The summer show at Spokane Civic Theater will be an original children's-theater composition by Jean Hardie, Shippin' Out! (Aug. 11-20). When three couples share a final evening together at a USO club, it's a good excuse for dancing and singing tunes like "Boogie-Woogie Bugle Boy," "Don't Sit Under the Apple Tree" and "I'll Be Seeing You Always." A cast of 28 from the Civic's performing arts summer day camp program (for students from all over the region, ages 13-18, who qualified through auditions) will jitterbug, swing and foxtrot. Hardie is writing the book and will direct; the music and lyrics, of course, will be provided by the likes of Cole Porter, Irving Berlin, Harold Arlen and George Gershwin. Call 325-2507.
The Golden Age will open ARt's second season at SFCC's Spartan Theatre from Aug. 26-Sept. 10. Call 838-4013. In a re-envisioning of Henry James' The Aspern Papers, A.R. Gurney (Love Letters, Sylvia) pits a writer in search of 1920s gossip about F. Scott Fitzgerald against a crotchety old woman who once knew the Great Scottsby himself. Will the wizened grande dame give up a valuable literary manuscript? Will the writer allow himself to get involved with Mrs. Hoyt's depressed and twice-divorced granddaughter? Director Michael Weaver says that Gurney's play "is about the importance of art in our lives, about what we cover up, about the secrets we keep and when we choose to let those secrets out."
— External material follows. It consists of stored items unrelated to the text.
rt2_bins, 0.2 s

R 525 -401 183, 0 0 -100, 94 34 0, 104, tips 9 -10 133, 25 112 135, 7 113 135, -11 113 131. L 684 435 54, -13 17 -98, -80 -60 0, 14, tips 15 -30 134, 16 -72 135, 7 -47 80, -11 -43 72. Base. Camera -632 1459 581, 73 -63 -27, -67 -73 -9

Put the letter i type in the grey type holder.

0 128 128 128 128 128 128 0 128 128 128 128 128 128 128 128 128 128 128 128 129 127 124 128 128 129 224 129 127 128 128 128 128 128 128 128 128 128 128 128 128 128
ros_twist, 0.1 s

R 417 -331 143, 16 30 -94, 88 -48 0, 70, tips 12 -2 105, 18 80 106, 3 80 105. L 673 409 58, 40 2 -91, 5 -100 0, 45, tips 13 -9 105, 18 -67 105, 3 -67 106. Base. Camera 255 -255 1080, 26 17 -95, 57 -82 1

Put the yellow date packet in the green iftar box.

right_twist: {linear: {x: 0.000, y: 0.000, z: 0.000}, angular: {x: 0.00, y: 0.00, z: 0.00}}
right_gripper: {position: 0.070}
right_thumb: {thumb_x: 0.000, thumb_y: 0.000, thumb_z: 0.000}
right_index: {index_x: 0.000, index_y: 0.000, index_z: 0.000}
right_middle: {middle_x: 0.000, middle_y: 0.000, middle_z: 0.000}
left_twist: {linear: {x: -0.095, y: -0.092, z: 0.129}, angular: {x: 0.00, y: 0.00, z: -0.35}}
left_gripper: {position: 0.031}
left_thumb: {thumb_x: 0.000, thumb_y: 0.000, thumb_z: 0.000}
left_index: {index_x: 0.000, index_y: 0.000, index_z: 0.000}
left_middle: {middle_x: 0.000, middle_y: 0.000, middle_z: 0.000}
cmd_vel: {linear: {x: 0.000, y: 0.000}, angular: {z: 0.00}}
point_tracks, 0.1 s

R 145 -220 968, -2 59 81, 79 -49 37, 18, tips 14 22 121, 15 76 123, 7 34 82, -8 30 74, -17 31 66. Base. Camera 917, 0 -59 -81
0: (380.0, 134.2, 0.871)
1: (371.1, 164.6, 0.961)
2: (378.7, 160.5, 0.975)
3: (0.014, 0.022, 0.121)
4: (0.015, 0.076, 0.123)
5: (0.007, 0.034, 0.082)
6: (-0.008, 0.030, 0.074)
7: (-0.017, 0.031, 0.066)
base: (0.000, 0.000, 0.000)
Of course, Weaver is opening his young theater's second season with The Golden Age "because it's Gurney," one of local playgoers' most-requested playwrights, and "because it's a romantic comedy. The old woman has a granddaughter, I keep telling people -- she doesn't get together with the young writer."
We wouldn't want anything too heavy for summer theater, after all. Gotta make time in between plays to head out to the lake, wherever that is. At least we'll be able to show off all our shiny new merit badges.